You know, I'd love to live in a world without war. This, however, is not and never will be that world. I'd also like to see a world with bloodless wars. This, however, is not and never will be that world. So I think I'll stick to fighting the good fight and sucking it up when the casualties hit. One day, that fallen soldier may be me, and if somebody was sitting back home trying to make sure that my death meant nothing, I'd haunt him to the grave.

Actually, the casualty count for American soldiers is roughly 10X higher than you think it is, as it includes seriously injured soldiers as well.
Not to mention the possibility of reactions to exposure to depleted uranium, which could affect soldiers in the years after they return.
Gulf War Syndrome?

Part of the reason the bodycount is so low is due to our advancements in medical treatment. If some of these people had taken the same hits in Vietnam or WW2, they would have died shortly after.

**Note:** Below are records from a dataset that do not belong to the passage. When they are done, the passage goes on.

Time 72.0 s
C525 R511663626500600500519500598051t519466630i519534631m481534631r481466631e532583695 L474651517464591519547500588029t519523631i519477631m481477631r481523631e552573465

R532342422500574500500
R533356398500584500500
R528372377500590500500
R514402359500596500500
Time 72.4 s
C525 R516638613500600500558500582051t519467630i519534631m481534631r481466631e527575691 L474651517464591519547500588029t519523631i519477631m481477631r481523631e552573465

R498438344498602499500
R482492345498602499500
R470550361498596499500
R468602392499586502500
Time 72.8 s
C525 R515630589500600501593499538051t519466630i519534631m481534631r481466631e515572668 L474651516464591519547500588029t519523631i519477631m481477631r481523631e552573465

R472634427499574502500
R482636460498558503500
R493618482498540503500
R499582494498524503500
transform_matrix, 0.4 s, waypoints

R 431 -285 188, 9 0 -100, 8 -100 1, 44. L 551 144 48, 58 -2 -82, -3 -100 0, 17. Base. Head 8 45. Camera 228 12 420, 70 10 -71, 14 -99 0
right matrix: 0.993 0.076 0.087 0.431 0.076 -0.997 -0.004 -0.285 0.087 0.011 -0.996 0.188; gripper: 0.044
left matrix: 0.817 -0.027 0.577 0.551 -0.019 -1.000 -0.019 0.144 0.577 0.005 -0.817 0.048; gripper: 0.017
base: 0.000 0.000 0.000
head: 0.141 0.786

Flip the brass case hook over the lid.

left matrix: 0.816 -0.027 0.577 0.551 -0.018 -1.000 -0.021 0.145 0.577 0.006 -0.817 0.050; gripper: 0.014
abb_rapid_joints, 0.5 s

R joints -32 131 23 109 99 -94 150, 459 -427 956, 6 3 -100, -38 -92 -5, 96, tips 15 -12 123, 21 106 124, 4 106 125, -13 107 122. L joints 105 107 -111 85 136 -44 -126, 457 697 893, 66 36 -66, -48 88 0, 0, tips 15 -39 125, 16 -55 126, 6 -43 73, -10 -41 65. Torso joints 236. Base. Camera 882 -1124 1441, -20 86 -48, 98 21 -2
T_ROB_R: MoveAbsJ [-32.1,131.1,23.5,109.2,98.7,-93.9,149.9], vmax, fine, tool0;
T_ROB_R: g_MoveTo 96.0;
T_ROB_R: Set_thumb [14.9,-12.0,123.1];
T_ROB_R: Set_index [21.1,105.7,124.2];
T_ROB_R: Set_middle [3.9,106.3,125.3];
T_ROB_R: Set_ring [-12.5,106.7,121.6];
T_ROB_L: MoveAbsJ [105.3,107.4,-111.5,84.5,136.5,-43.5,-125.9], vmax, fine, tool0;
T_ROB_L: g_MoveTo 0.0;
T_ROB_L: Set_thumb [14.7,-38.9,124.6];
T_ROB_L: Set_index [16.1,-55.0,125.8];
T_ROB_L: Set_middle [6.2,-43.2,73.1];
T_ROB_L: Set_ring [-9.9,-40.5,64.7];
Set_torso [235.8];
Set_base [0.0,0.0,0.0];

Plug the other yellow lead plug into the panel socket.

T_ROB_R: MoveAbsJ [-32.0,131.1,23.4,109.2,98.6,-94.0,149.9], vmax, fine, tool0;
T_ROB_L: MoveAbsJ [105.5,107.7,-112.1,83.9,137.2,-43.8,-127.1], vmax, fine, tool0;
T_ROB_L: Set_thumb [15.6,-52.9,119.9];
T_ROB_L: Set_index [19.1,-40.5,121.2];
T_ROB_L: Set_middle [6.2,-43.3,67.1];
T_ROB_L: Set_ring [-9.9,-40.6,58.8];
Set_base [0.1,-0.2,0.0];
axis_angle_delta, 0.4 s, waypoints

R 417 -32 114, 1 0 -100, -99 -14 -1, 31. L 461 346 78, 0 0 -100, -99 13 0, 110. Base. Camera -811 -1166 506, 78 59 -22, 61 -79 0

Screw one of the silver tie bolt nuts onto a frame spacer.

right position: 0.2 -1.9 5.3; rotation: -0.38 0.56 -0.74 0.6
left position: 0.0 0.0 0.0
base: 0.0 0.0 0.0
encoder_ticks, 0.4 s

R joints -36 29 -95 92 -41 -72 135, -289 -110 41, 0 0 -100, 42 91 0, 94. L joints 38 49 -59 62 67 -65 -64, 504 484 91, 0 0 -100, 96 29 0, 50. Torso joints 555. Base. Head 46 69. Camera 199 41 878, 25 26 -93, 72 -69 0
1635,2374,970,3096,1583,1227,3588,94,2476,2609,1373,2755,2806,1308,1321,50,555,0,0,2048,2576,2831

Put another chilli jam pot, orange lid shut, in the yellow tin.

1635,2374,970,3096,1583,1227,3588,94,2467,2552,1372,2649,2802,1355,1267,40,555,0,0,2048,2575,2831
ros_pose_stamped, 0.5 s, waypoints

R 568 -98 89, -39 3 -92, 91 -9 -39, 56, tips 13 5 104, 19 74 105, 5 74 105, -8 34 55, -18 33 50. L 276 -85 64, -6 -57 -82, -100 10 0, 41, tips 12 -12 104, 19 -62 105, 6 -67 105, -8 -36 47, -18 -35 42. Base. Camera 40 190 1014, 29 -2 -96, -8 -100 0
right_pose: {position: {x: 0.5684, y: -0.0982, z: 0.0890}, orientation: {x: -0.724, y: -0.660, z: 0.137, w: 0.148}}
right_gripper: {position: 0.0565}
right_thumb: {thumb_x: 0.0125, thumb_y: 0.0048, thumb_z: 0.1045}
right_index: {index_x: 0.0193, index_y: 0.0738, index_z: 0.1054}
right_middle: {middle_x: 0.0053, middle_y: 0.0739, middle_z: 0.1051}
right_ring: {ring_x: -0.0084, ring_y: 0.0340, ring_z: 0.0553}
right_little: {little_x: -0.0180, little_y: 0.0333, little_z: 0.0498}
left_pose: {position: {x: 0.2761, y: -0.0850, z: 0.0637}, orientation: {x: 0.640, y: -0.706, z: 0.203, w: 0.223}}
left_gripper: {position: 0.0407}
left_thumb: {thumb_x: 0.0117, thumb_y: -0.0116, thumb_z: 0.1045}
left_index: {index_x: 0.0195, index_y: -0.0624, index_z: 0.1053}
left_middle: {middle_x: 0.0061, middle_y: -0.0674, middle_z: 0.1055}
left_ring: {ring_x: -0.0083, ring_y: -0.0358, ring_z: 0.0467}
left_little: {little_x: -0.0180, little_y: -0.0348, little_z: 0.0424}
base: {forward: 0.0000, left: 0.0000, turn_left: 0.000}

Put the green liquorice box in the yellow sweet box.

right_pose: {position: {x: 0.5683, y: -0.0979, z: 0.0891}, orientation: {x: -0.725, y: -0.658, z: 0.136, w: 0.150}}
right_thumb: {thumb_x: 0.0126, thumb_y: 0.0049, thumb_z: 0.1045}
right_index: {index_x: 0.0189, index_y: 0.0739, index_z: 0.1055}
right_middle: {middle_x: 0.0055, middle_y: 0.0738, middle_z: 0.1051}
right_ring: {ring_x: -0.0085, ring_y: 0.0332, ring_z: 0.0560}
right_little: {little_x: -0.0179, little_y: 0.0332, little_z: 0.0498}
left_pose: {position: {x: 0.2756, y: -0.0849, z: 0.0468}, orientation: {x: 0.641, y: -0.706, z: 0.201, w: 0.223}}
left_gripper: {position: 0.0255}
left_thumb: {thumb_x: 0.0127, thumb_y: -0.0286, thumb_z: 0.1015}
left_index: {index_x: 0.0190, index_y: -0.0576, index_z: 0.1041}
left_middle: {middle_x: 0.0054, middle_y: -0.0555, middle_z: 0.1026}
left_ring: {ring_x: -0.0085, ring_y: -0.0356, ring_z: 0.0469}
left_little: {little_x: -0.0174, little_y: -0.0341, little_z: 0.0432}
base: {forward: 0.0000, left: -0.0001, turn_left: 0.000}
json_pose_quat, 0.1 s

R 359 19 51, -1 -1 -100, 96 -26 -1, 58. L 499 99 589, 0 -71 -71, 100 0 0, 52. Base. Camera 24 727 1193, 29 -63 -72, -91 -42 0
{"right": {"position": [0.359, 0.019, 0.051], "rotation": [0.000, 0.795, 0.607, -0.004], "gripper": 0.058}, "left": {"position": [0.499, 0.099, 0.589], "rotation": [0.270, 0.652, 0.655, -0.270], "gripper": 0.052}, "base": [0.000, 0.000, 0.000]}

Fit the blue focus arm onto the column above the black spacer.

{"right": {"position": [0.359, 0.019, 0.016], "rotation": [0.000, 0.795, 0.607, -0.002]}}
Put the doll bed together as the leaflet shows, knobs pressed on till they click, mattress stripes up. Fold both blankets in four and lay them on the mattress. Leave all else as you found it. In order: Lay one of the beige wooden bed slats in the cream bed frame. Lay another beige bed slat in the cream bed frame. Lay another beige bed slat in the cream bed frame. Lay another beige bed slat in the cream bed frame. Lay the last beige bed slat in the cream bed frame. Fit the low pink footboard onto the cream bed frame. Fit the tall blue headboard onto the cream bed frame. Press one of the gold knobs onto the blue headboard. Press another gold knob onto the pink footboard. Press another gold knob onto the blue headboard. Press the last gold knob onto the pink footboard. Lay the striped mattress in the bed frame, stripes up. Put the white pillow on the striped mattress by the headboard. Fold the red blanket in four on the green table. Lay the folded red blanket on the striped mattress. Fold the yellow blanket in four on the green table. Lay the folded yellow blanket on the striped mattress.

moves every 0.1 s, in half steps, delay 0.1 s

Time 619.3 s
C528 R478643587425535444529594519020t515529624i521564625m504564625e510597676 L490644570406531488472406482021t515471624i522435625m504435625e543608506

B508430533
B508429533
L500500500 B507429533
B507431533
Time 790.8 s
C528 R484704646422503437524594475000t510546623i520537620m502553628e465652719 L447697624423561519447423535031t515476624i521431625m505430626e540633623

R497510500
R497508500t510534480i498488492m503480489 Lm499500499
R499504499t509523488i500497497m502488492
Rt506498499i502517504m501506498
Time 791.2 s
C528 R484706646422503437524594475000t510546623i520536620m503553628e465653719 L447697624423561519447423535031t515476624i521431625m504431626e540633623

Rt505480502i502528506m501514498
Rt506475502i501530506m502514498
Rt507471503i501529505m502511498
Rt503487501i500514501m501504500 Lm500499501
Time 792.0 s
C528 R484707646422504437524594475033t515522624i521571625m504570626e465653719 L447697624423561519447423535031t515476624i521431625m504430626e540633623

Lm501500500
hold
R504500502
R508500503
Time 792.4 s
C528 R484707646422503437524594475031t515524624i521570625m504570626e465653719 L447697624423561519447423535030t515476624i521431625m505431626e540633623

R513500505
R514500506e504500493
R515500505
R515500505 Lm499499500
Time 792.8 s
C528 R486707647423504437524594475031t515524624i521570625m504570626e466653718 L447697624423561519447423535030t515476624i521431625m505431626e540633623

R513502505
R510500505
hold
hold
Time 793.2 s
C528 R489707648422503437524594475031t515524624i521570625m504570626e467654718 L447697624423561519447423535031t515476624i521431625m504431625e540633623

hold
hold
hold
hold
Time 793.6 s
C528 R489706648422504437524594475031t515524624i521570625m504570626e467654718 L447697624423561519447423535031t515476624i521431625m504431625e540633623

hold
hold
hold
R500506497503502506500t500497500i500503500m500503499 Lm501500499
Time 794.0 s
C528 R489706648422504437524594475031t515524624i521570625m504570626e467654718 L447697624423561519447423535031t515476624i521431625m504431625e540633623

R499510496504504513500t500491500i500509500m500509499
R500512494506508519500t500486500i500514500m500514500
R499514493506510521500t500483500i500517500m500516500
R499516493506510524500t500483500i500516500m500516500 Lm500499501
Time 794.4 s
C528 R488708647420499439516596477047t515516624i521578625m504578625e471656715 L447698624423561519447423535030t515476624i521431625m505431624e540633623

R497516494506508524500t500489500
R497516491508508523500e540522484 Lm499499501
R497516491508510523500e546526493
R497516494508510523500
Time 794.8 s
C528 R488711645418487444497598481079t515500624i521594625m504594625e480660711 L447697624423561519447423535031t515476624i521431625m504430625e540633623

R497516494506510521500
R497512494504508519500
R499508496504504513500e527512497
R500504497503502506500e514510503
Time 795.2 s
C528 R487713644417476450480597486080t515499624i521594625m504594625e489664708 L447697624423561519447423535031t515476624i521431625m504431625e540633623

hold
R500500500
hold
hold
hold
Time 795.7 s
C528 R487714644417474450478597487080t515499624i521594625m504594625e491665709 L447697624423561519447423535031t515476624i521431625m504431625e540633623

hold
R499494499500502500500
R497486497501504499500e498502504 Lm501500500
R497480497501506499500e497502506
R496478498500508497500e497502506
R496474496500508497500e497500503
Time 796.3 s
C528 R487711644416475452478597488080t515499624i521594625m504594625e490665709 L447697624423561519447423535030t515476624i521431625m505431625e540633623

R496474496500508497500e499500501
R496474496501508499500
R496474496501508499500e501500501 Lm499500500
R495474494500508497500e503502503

But hey, you know. These men and women volunteered for their jobs.
 
Doesn't matter if they're from Iraq. What matters is that they're in Iraq. If they weren't there, they'd be here, and if they were here, we'd have 2000 dead civilians, which, in my mind, is far worse than 2000 dead soldiers. If civilians are dieing from foreign powers, it means the soldiers, by choice or not, aren't doing their jobs.
 
manu1959 said:
well...where are all the freedom fighters at the moment....iraq

lets bring the boys home....are all the freedom fighters going to suddenly open a falafel shop?

now you want to attack saudi arabia? damn dude i thought you wanted us to stop fighting.

Where are all the freedom fighters at the moment? I think to truly answer that question, we would have to invade every country and see who attacks us.